When the famous problem-solver Professor Layton and his plucky assistant Luke head to the town of St Mystère to investigate the secret of the Golden Apple, they have no idea just how many mysteries await them. Fortunately, their problem-solving skills fit right into a town where every inhabitant is obsessed with setting puzzles and brainteasers, but even the trickiest riddle is just an appetiser compared to the deepest secrets of St Mystère.
The first in the Professor Layton series of puzzle games, Professor Layton and the Curious Village is the perfect game for casual DS players who are ready to move beyond Brain Training. A collection of riddles, puzzles and brain teasers, the game is easy to pick up and play, and what it lacks in replay value, it more than makes up for in addictiveness.
Set in the context of a framing story, the object of Professor Layton and the Curious Village is to go from place to place within St Mystère, talking to inhabitants and solving the puzzles they pose. These puzzles take the form of classic brainteasers, encompassing everything from moving blocks to try to free a ball from a maze to rearranging matchsticks and solving riddles. Many of the puzzles are straightforward for anyone with half a brain, but even the most experienced puzzle solver is likely to trip up once or twice. Fortunately, if you are well and truly stuck, it is possible to dip into your limited supply of Hint coins to unlock up to three hints per puzzle- and certainly, by the time you have the third one, it will be entirely obvious what to do.
In fact, a challenge greater than solving the puzzles is simply trying to find them all, for whilst some are essential for moving the story forward, many puzzles are optional. Talking to every character you meet is essential, as is investigating everything you can see- a random press of the stylus could reveal a hint coin or even a hidden puzzle. Luckily, any puzzles you might be in danger of missing forever are gathered up and sent to Granny Riddleton’s shack, a place where you can visit and solve them at their leisure.

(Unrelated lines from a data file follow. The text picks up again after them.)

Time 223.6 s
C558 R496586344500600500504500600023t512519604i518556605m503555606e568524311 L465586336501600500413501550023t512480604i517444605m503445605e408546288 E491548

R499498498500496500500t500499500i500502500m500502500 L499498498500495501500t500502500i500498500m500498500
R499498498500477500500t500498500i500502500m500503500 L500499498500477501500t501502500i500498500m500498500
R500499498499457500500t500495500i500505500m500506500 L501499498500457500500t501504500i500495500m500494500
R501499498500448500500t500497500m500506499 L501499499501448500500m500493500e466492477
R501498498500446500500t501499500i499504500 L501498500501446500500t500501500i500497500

To spur you on further, the game also has a number of extras in the menu. As you solve certain puzzles, you’ll unlock painting scraps which can be reassembled into a complete picture and furniture which can be used to customise Luke and Layton’s rooms at the inn (take care that you give the right furnishings to the right person). Completing the game also unlocks some challenging extra puzzles that will keep you coming back for that little bit more. True, these extras can only delay the inevitable moment when the game holds nothing more for you, but they do help to keep it interesting for longer.
As a mystery tale, it is no wonder that Professor Layton and the Curious Village spends most of the game setting up various plot points, before steadily revealing them all in the closing chapters. Perhaps surprisingly, you can’t reveal or investigate these main mysteries independently- instead, you are entirely confined to following the story as the game dictates. It’s something of a shame that you can’t have a guess at the main mysteries yourself, but ultimately the point of the game is to get you solving the smaller puzzles whilst it takes care of the larger ones.
Visually, Professor Layton sticks with a clean and simplistic look, eschewing the usual attractive anime styles for a more old-fashioned appearance that fits well with the series without being particularly aesthetically pleasing. Background music is similarly simple yet fitting, whilst the English voice acting is apt if stereotypical (imagine a typical English gentleman and his plucky Cockney sidekick). Overall the presentation isn’t anything special, but it fits the game well.
A fun and diverting puzzle game, Professor Layton may lack in replay value, but first time around it should prove absorbing for casual players and the more dedicated gamer alike. I probably won’t be returning to it anytime soon, but it was certainly enjoyable enough to have me looking forward to the imminent European release of the second instalment in the series.